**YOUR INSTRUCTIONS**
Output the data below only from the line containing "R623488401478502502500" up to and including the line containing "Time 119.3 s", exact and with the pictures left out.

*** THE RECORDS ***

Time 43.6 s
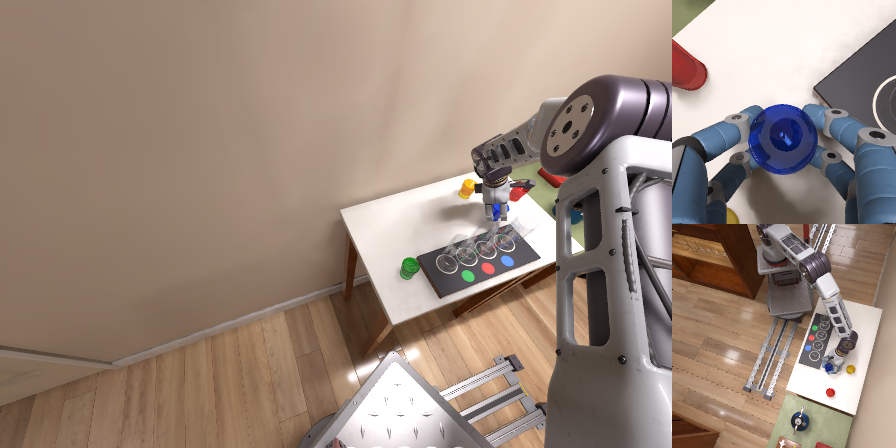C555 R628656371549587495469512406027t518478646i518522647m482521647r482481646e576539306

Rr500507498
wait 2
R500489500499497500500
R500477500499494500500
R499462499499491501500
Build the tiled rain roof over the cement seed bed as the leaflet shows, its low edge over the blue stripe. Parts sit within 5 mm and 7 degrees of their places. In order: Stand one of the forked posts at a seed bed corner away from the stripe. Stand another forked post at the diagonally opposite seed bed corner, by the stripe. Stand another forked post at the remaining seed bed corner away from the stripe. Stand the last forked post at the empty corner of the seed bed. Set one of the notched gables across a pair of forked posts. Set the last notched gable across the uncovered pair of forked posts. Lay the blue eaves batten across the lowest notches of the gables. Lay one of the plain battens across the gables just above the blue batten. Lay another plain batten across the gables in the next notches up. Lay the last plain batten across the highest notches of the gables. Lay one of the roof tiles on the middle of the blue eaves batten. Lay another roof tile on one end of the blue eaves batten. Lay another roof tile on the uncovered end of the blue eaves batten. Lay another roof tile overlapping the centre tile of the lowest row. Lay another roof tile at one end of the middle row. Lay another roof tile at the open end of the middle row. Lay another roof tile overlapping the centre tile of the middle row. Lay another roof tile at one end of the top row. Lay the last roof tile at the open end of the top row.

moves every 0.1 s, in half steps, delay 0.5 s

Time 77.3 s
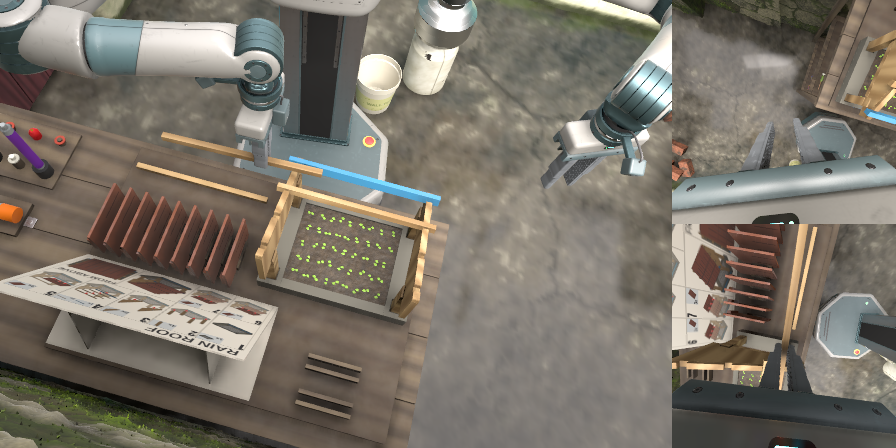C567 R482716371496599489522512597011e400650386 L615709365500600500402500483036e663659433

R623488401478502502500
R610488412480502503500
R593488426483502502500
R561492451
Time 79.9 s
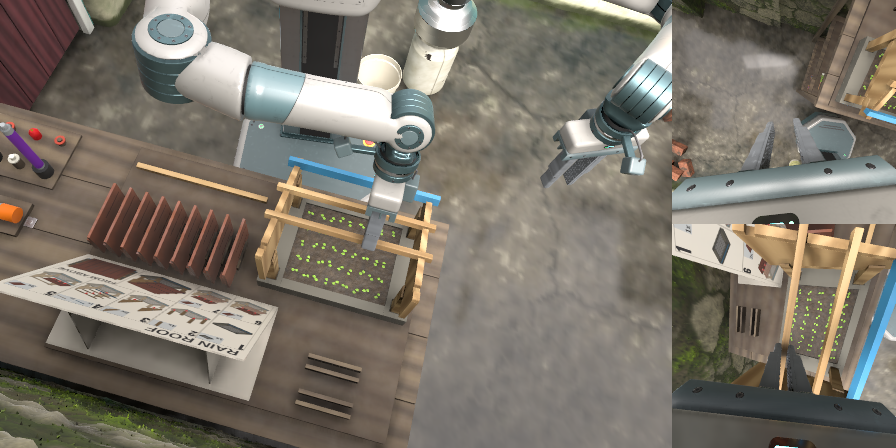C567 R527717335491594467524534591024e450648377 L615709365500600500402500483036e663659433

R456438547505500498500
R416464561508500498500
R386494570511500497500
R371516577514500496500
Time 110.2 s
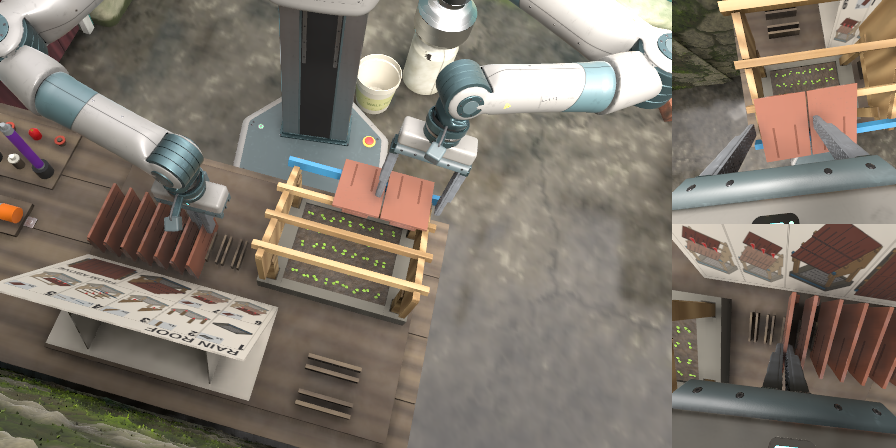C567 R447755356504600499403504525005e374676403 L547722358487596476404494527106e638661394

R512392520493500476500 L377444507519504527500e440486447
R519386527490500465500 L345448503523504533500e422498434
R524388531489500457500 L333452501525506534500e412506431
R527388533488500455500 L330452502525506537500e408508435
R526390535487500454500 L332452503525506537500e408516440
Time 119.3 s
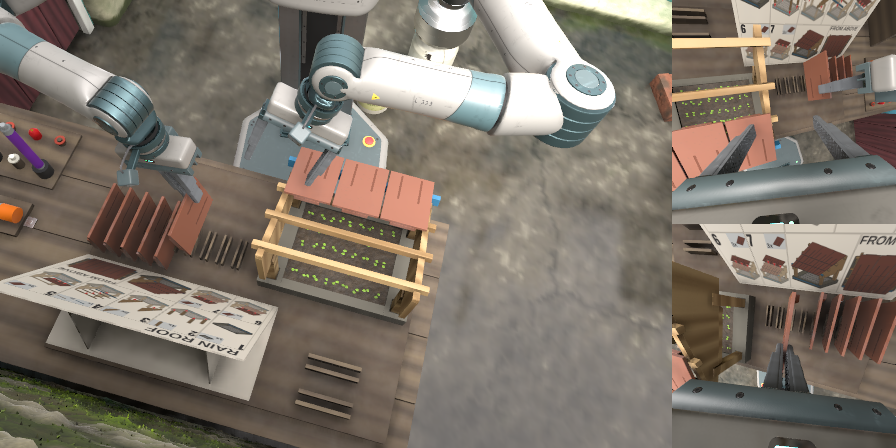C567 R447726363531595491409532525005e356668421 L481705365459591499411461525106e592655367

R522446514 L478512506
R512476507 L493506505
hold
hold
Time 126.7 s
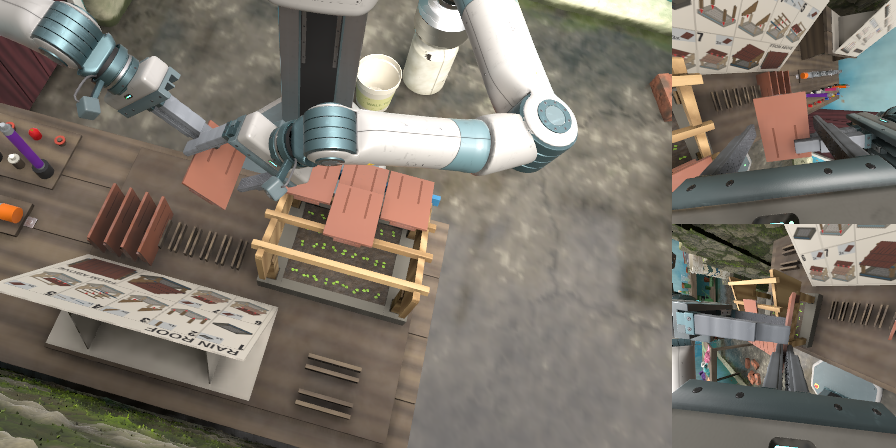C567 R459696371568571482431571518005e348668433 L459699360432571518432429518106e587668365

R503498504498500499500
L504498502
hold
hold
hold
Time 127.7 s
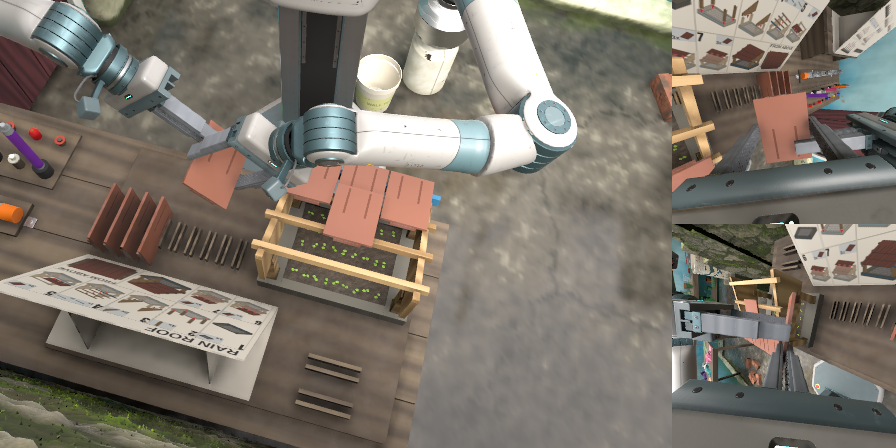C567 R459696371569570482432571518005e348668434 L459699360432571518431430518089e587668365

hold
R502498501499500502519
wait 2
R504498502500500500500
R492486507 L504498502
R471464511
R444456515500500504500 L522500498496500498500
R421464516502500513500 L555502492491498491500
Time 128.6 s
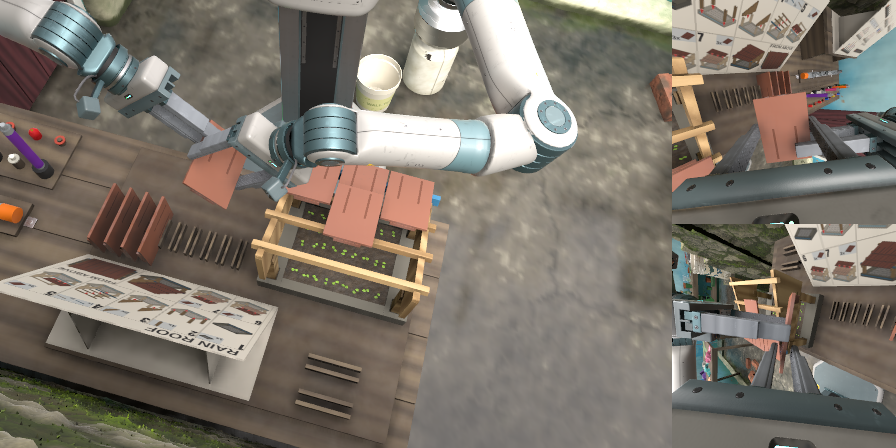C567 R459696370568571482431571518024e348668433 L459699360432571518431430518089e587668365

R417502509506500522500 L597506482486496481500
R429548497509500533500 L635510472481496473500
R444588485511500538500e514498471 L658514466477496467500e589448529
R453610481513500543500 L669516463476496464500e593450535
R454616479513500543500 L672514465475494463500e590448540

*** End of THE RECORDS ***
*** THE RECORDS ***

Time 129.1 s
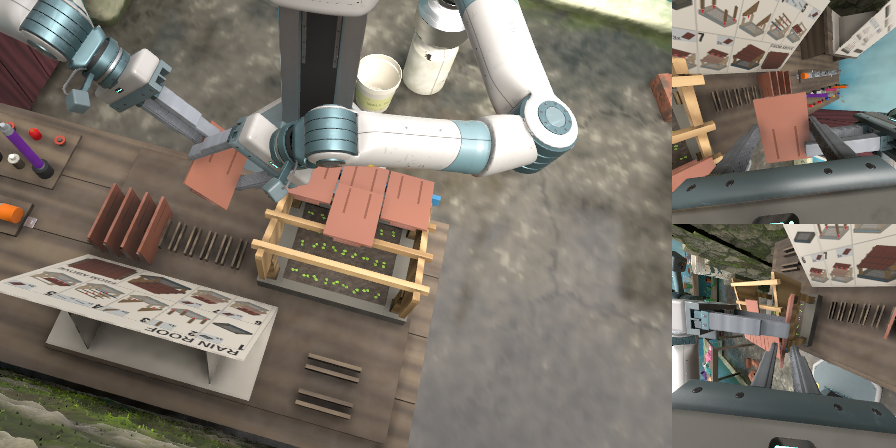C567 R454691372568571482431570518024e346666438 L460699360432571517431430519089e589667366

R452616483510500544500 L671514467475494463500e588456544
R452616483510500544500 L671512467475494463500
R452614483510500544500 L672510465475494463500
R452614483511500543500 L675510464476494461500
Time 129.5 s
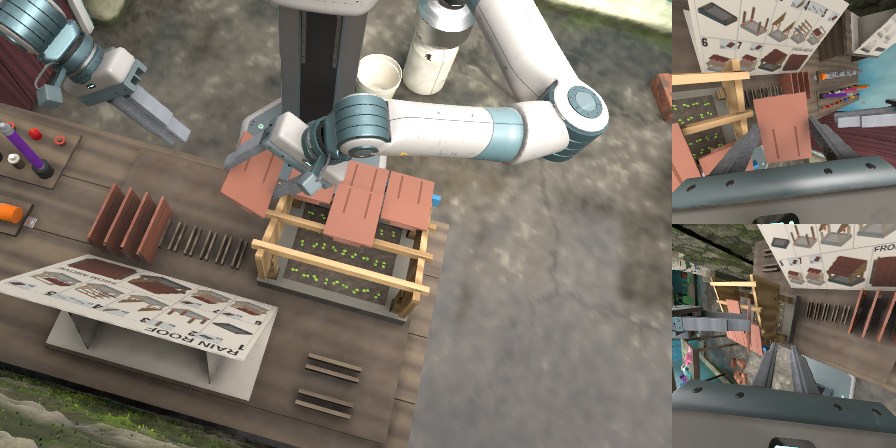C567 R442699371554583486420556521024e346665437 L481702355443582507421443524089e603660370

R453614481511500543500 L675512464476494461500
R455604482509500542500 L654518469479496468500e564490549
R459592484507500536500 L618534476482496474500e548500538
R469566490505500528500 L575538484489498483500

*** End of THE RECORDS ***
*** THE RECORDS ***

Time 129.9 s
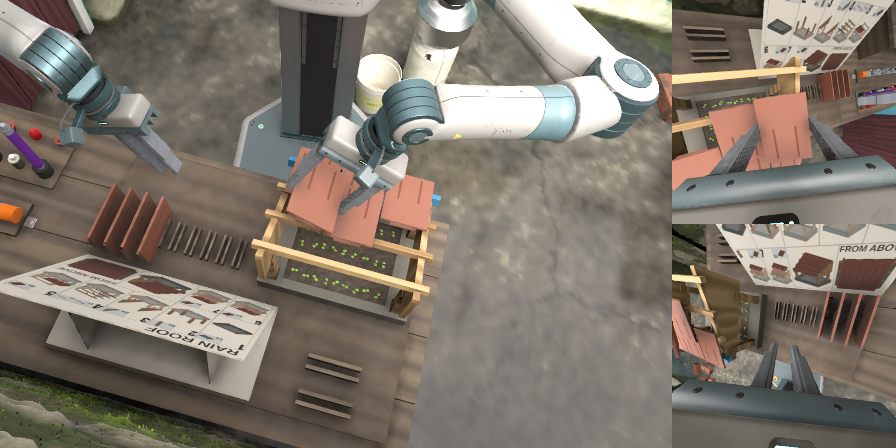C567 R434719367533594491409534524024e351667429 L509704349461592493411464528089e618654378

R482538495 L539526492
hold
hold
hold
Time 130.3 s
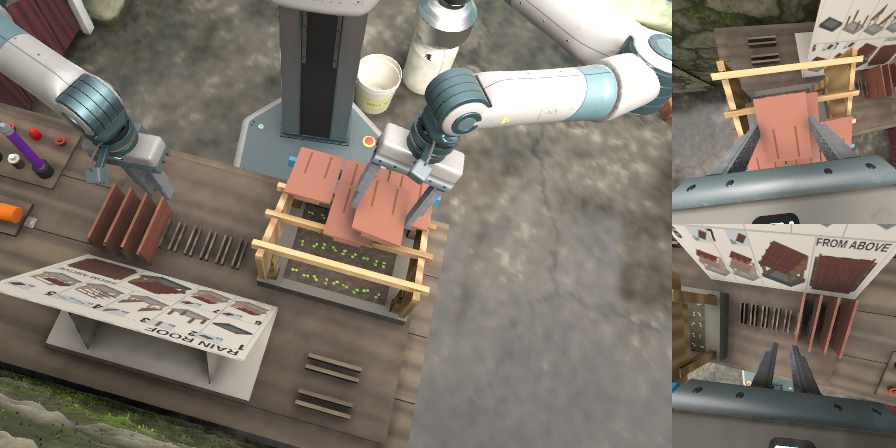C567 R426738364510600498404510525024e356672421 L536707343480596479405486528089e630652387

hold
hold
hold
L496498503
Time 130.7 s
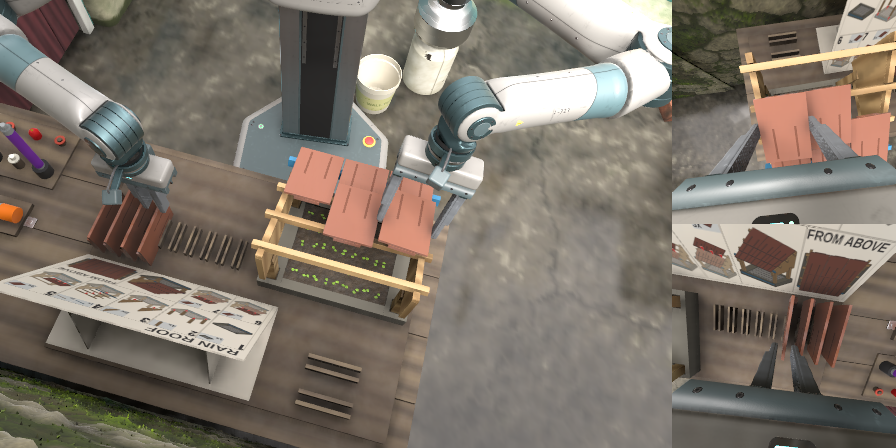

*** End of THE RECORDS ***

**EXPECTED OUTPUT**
R623488401478502502500
R610488412480502503500
R593488426483502502500
R561492451
Time 79.9 s
C567 R527717335491594467524534591024e450648377 L615709365500600500402500483036e663659433

R456438547505500498500
R416464561508500498500
R386494570511500497500
R371516577514500496500
Time 110.2 s
C567 R447755356504600499403504525005e374676403 L547722358487596476404494527106e638661394

R512392520493500476500 L377444507519504527500e440486447
R519386527490500465500 L345448503523504533500e422498434
R524388531489500457500 L333452501525506534500e412506431
R527388533488500455500 L330452502525506537500e408508435
R526390535487500454500 L332452503525506537500e408516440
Time 119.3 s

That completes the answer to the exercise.